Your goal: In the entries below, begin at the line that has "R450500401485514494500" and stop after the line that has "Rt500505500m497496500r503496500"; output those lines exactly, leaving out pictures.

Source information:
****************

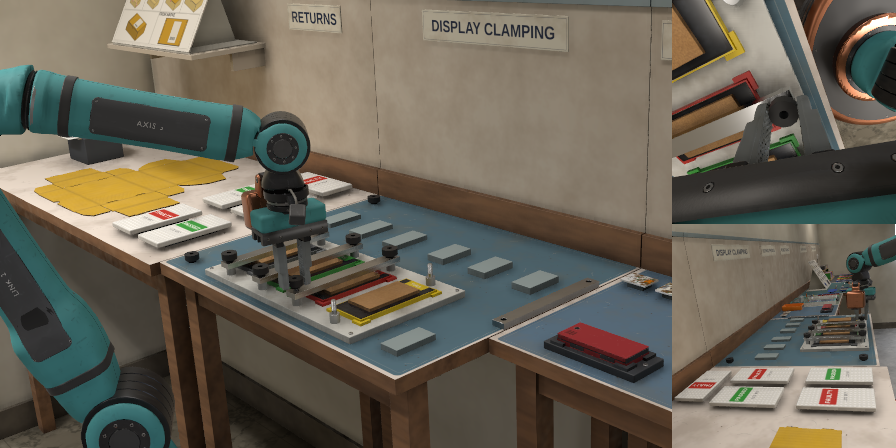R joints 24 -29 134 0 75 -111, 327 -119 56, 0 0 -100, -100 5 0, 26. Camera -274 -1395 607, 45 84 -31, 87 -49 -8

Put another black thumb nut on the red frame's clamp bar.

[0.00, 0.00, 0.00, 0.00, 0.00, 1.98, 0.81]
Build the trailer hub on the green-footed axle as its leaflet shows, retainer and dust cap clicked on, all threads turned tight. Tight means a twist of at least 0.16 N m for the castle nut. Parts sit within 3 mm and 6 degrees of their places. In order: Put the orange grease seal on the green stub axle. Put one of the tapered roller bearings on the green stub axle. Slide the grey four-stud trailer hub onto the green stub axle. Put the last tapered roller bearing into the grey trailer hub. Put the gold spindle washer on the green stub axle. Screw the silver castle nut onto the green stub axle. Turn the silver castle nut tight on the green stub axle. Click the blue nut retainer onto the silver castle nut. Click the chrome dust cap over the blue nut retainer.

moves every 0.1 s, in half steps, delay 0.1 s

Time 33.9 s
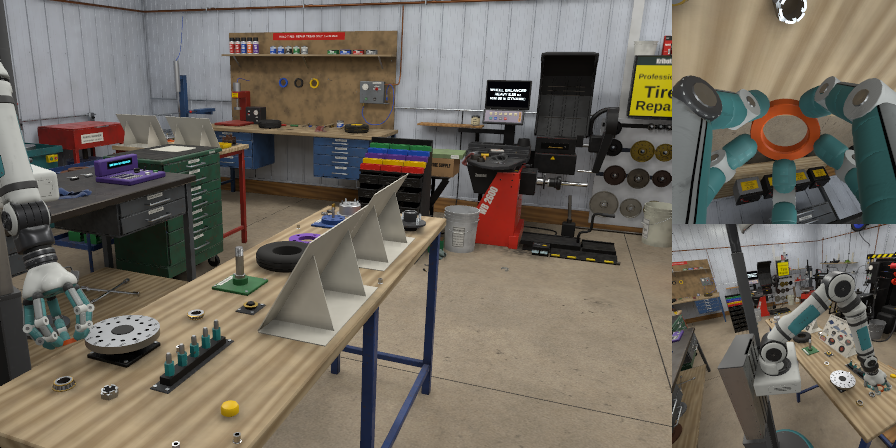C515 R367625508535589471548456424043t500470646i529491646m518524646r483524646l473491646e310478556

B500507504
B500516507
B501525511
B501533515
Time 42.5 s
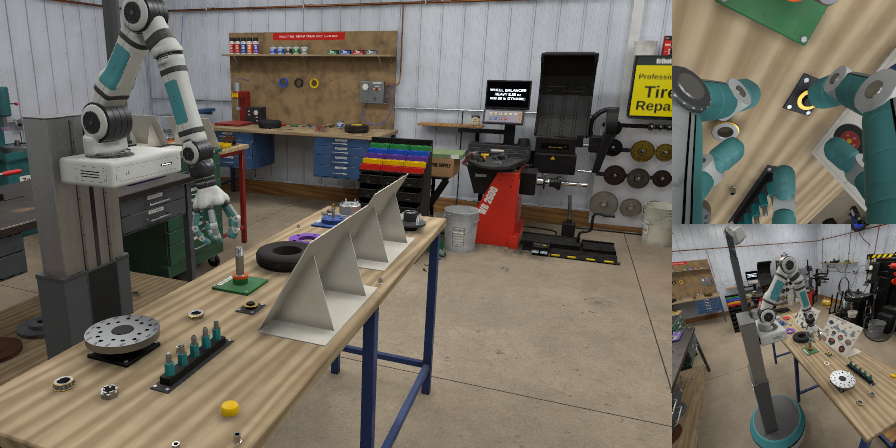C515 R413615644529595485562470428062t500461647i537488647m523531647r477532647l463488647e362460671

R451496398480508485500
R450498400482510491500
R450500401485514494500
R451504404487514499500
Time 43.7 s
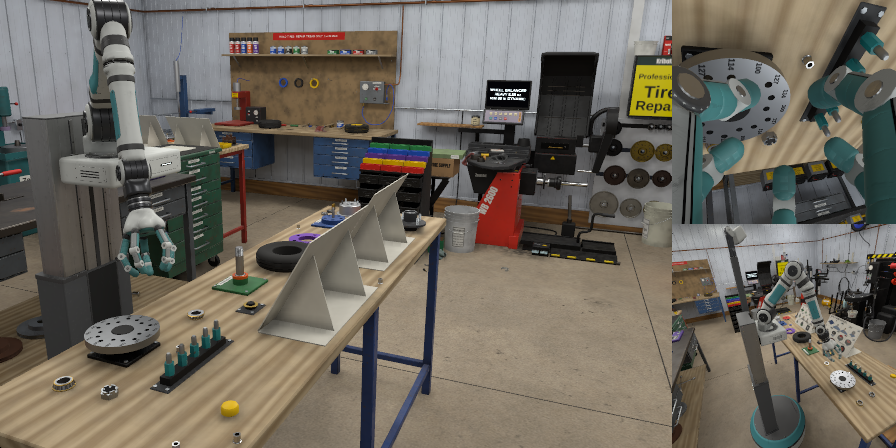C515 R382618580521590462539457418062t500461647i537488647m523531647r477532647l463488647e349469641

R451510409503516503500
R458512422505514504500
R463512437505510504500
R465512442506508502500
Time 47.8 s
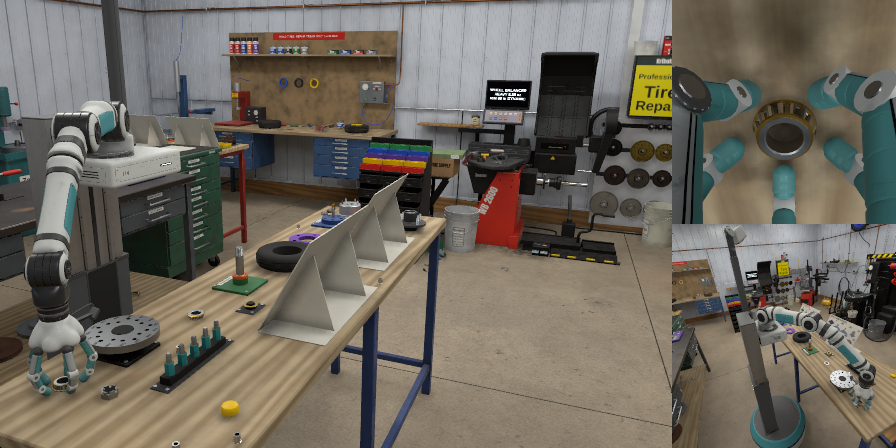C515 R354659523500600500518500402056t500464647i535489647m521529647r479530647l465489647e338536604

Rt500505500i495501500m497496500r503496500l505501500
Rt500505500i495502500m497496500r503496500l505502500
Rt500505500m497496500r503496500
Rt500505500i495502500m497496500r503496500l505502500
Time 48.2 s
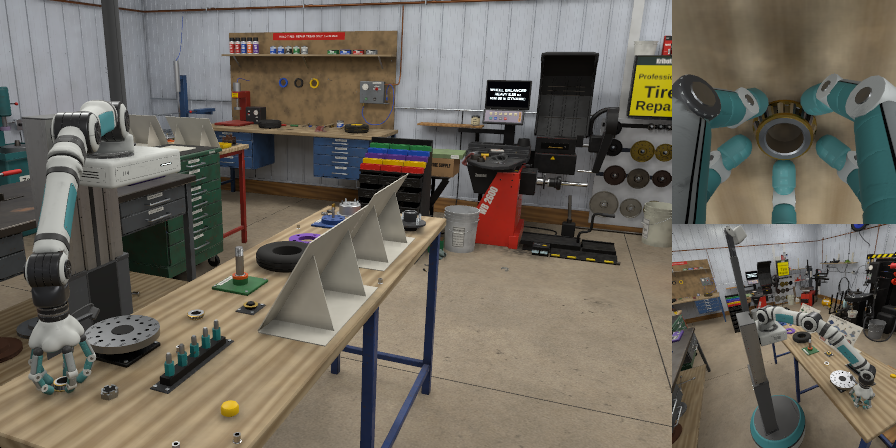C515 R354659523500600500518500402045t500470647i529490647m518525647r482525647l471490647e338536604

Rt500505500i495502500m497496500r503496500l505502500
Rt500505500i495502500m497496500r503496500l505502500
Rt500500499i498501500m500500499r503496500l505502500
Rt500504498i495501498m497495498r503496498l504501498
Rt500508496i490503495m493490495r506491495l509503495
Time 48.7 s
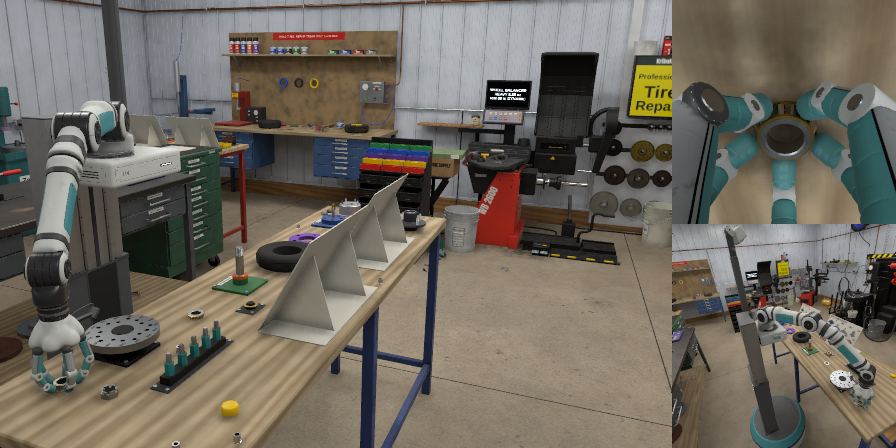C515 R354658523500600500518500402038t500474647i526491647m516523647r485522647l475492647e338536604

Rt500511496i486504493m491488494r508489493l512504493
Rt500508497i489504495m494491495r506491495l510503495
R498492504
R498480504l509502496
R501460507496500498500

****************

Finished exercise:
R450500401485514494500
R451504404487514499500
Time 43.7 s
C515 R382618580521590462539457418062t500461647i537488647m523531647r477532647l463488647e349469641

R451510409503516503500
R458512422505514504500
R463512437505510504500
R465512442506508502500
Time 47.8 s
C515 R354659523500600500518500402056t500464647i535489647m521529647r479530647l465489647e338536604

Rt500505500i495501500m497496500r503496500l505501500
Rt500505500i495502500m497496500r503496500l505502500
Rt500505500m497496500r503496500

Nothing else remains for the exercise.